Privacy Policy

Last updated: May 20, 2026

This Privacy Policy explains how Security Against AI (the "Site") collects, uses, and protects information about visitors. This Site is operated by CG Consulting, based in France. The Site complies with the EU General Data Protection Regulation (GDPR), the French Loi Informatique et Libertés, and applicable e-Privacy rules.

1. Who is responsible for your data

The data controller is:

• Security Against AI
• Email: contact@securityagainstai.com
• Site: https://www.securityagainstai.com

For any privacy-related question, contact us at the address above. We will respond within 30 days as required by GDPR Article 12.

2. What data we collect, and why

2.1 Newsletter signups

If you subscribe to our newsletter, we collect your email address. We use it only to send the newsletter you signed up for. We do not share it with third parties for marketing.

Legal basis: your explicit consent under GDPR Article 6(1)(a). You can withdraw consent at any time by clicking the unsubscribe link in any email or by emailing us.

2.2 Contact form submissions

If you send us a message via the Contact page, we collect the name, email, phone (optional), subject and message you provide. We use this only to respond to your inquiry.

Legal basis: legitimate interest in responding to inbound communications, GDPR Article 6(1)(f).

2.3 Site analytics

We use Google Analytics 4 to understand how visitors find and use the Site. Google Analytics may collect:

• Your IP address (anonymized before storage)
• Device and browser type
• Pages visited, time on page, referring website
• Approximate geographic location (city-level)

This data is aggregated and not used to identify you personally. Legal basis: legitimate interest in measuring audience and improving the Site, GDPR Article 6(1)(f).

2.4 Server logs

Our hosting provider (Webflow) records standard server logs including IP address, timestamp, and pages requested. These are retained briefly for security and operational purposes.

3. Cookies

The Site uses two categories of cookies:

• Strictly necessary cookies — required for the Site to function (session, security). No consent required.
• Analytics cookies — set by Google Analytics to measure traffic. Lifespan: up to 2 years. You can opt out by using a browser extension like Google Analytics Opt-out or by enabling "Do Not Track" / "Global Privacy Control" in your browser.
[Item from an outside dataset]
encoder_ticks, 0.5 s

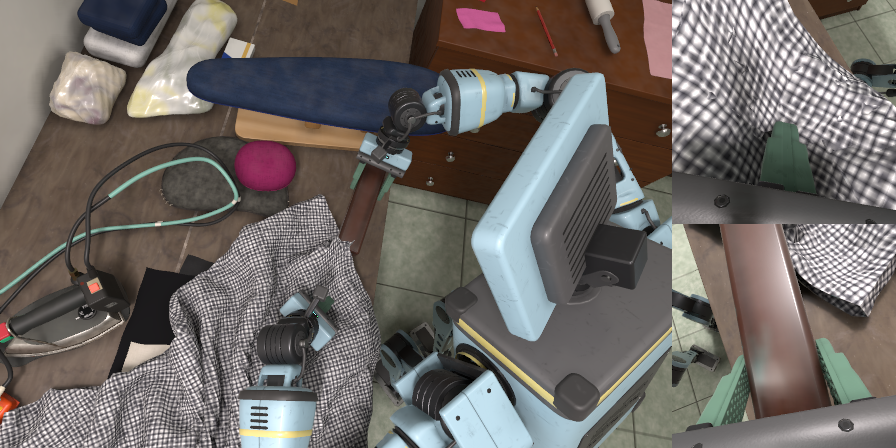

We do not use advertising, retargeting, or profiling cookies.

4. Who we share data with

We share personal data with the following data processors, each bound by a Data Processing Agreement consistent with GDPR Article 28:

• Webflow, Inc. (United States) — Site hosting, form submissions, newsletter list. Transfer to the U.S. is covered by the EU-U.S. Data Privacy Framework and Standard Contractual Clauses. See Webflow's Privacy Policy.
• Google LLC (United States) — analytics via Google Analytics 4. Transfer covered by the EU-U.S. Data Privacy Framework. See Google's Privacy Policy.

We do not sell or rent personal data to anyone. We disclose data only when legally required (court order, official request from a competent authority).

5. How long we keep your data

• Newsletter email: until you unsubscribe.
• Contact form messages: up to 24 months after the last exchange, then deleted.
• Analytics data: up to 14 months (Google Analytics 4 default retention, configurable in the GA admin).
• Server logs: typically 30 days (Webflow's standard).

6. Your rights under GDPR

You have the right to:

1. Access the personal data we hold about you (Article 15)
2. Rectify inaccurate data (Article 16)
3. Erase your data — "right to be forgotten" (Article 17)
4. Restrict processing in certain circumstances (Article 18)
5. Receive your data in a portable format (Article 20)
6. Object to processing based on legitimate interest (Article 21)
7. Withdraw consent at any time, without affecting prior lawful processing (Article 7(3))
8. Lodge a complaint with the French data protection authority (CNIL — www.cnil.fr) or the supervisory authority in your country of residence

To exercise any right, email contact@securityagainstai.com. We may ask you to verify your identity before acting on certain requests.

7. Children

The Site is not directed at children under 16. We do not knowingly collect data from anyone under 16. If you believe a child has provided us with personal data, contact us and we will delete it.

8. Security

The Site is served exclusively over HTTPS. Form submissions and newsletter signups are encrypted in transit. We rely on Webflow's infrastructure security and follow industry-standard practices for the data we control.

No internet transmission is 100% secure. If we become aware of a personal data breach affecting you, we will notify the CNIL within 72 hours and notify you directly if the breach poses a high risk to your rights.

9. Changes to this Policy

We may update this Policy as the Site evolves. The "Last updated" date at the top reflects the most recent revision. Material changes will be announced on the Site and, where appropriate, by email to newsletter subscribers.

10. Contact

Questions about this Policy or how we handle your data:

Security Against AI
Email: contact@securityagainstai.com

This Privacy Policy is provided for information purposes. CG Consulting reserves the right to update it without prior notice. For binding legal advice, consult a qualified attorney in your jurisdiction.